OK, I will think about more about what needs to be done here, but in 
general, do you agree this is an acceptable approach to support "odd" SRAMs?
Cristian Marussi Aug. 12, 2024, 6:01 p.m. UTC | #7
On Mon, Aug 12, 2024 at 10:46:31AM -0700, Florian Fainelli wrote:
> On 8/12/24 10:18, Cristian Marussi wrote:
> > On Sat, Aug 10, 2024 at 02:46:21PM -0700, Florian Fainelli wrote:
> > > Some shared memory areas might only support a certain access width,
> > > (e.g.: 32 bits accesses only). Update the shmem layer to support
> > > reading from and writing to such shared memory area using the specified
> > > I/O width in the Device Tree.
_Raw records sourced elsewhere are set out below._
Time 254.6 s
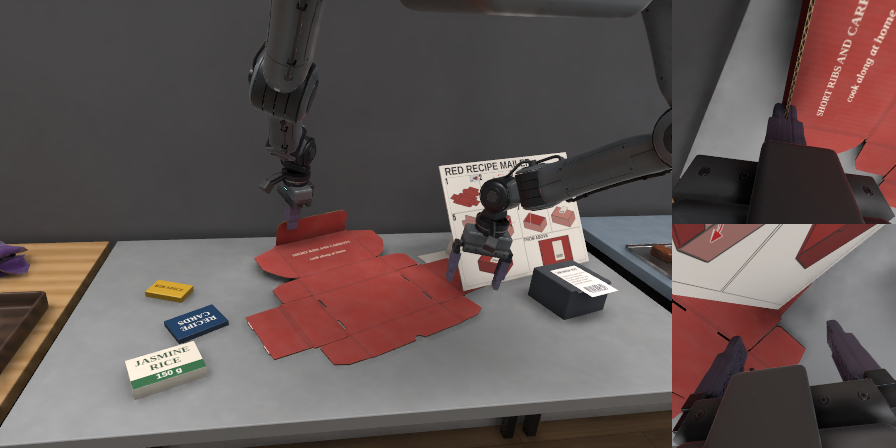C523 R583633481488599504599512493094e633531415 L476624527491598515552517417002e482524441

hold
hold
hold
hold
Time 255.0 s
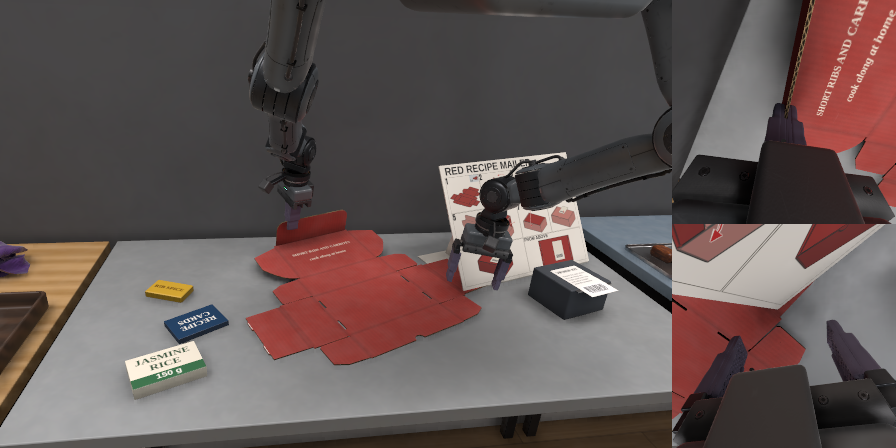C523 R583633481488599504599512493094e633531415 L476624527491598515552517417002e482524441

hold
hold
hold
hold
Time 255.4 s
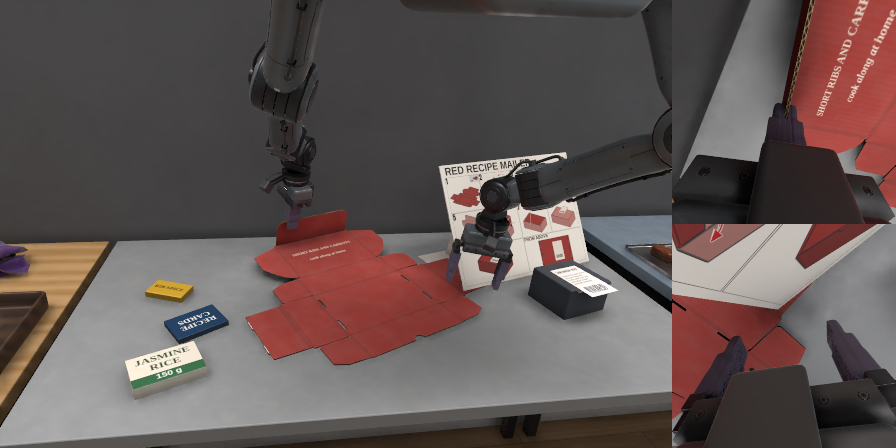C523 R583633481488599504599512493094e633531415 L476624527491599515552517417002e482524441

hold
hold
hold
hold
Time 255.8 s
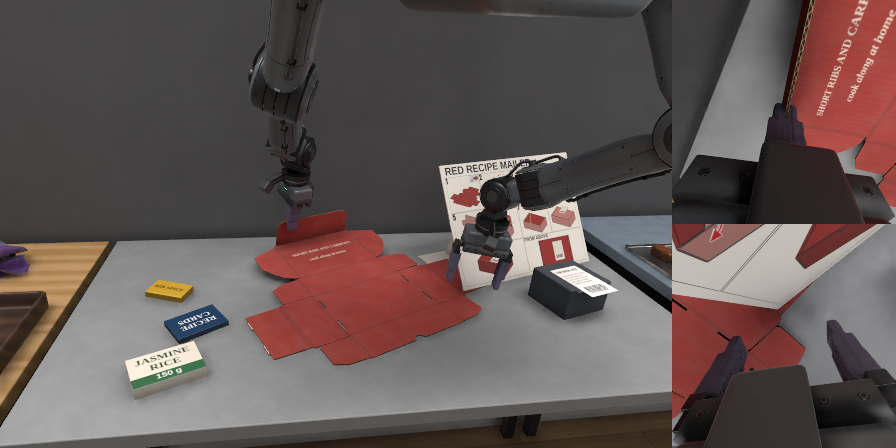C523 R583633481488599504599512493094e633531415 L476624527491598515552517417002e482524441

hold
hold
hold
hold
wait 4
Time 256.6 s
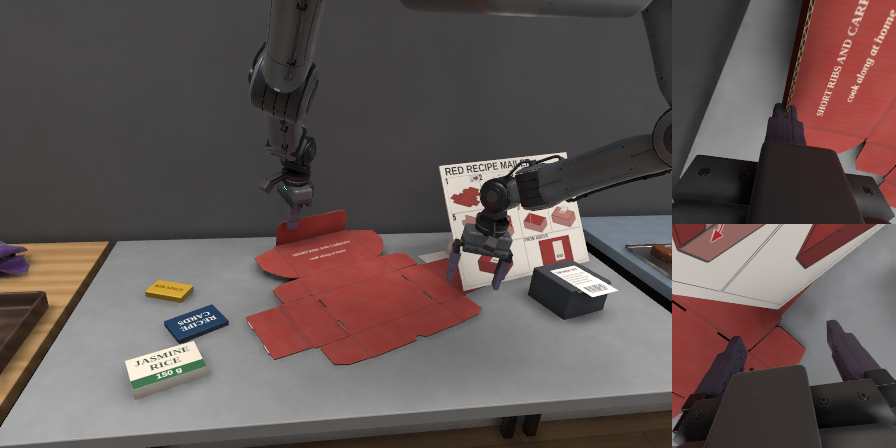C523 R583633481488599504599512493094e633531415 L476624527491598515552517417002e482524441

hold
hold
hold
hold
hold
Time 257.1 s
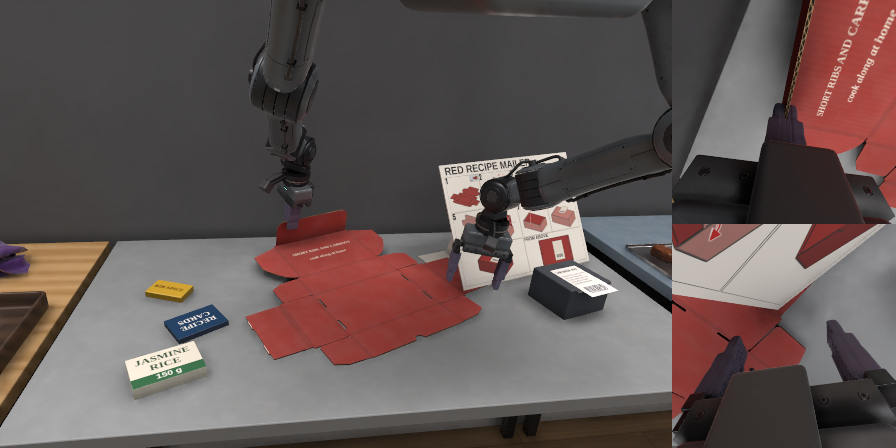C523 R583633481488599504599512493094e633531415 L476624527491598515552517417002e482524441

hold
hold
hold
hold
The various transport layers making use of
> > > the shmem.c code are updated accordingly to pass the I/O width to the
> > > routines that need it.
> > 
> > Hi Florian,
> > 
> > I only glanced quicky through the series...a few remarks below.
> > 
> > > 
> > > Signed-off-by: Florian Fainelli <florian.fainelli@broadcom.com>
> > > ---
> > >   drivers/firmware/arm_scmi/common.h            | 14 +++-
> > >   .../arm_scmi/scmi_transport_mailbox.c         | 12 ++-
> > >   .../firmware/arm_scmi/scmi_transport_optee.c  |  7 +-
> > >   .../firmware/arm_scmi/scmi_transport_smc.c    | 10 ++-
> > >   drivers/firmware/arm_scmi/shmem.c             | 77 ++++++++++++++++---
> > >   5 files changed, 96 insertions(+), 24 deletions(-)
> > > 
> > > diff --git a/drivers/firmware/arm_scmi/common.h b/drivers/firmware/arm_scmi/common.h
> > > index 69928bbd01c2..97dae844a190 100644
> > > --- a/drivers/firmware/arm_scmi/common.h
> > > +++ b/drivers/firmware/arm_scmi/common.h
> > > @@ -170,6 +170,7 @@ void scmi_protocol_release(const struct scmi_handle *handle, u8 protocol_id);
> > >    *		       This can be dynamically set by transports at run-time
> > >    *		       inside their provided .chan_setup().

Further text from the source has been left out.